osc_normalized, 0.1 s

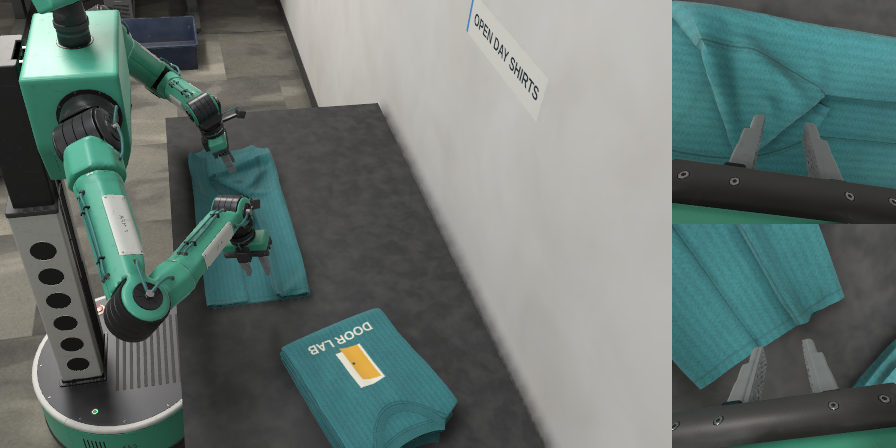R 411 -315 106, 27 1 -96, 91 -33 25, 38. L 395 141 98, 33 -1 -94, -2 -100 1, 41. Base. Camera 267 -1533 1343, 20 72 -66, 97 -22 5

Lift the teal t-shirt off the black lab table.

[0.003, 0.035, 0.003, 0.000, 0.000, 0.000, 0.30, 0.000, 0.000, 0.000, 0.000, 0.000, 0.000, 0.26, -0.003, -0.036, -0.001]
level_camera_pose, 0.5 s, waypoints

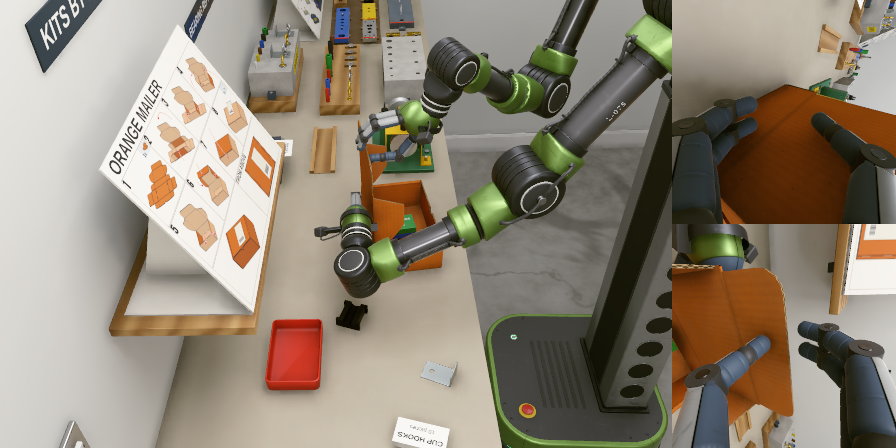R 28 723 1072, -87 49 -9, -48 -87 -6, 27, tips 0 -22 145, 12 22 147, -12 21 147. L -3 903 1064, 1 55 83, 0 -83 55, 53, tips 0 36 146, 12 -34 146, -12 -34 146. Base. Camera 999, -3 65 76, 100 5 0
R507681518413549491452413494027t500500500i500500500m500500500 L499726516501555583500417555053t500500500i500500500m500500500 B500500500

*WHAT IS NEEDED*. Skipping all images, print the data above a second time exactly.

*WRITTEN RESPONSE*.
osc_normalized, 0.1 s

R 411 -315 106, 27 1 -96, 91 -33 25, 38. L 395 141 98, 33 -1 -94, -2 -100 1, 41. Base. Camera 267 -1533 1343, 20 72 -66, 97 -22 5

Lift the teal t-shirt off the black lab table.

[0.003, 0.035, 0.003, 0.000, 0.000, 0.000, 0.30, 0.000, 0.000, 0.000, 0.000, 0.000, 0.000, 0.26, -0.003, -0.036, -0.001]
level_camera_pose, 0.5 s, waypoints

R 28 723 1072, -87 49 -9, -48 -87 -6, 27, tips 0 -22 145, 12 22 147, -12 21 147. L -3 903 1064, 1 55 83, 0 -83 55, 53, tips 0 36 146, 12 -34 146, -12 -34 146. Base. Camera 999, -3 65 76, 100 5 0
R507681518413549491452413494027t500500500i500500500m500500500 L499726516501555583500417555053t500500500i500500500m500500500 B500500500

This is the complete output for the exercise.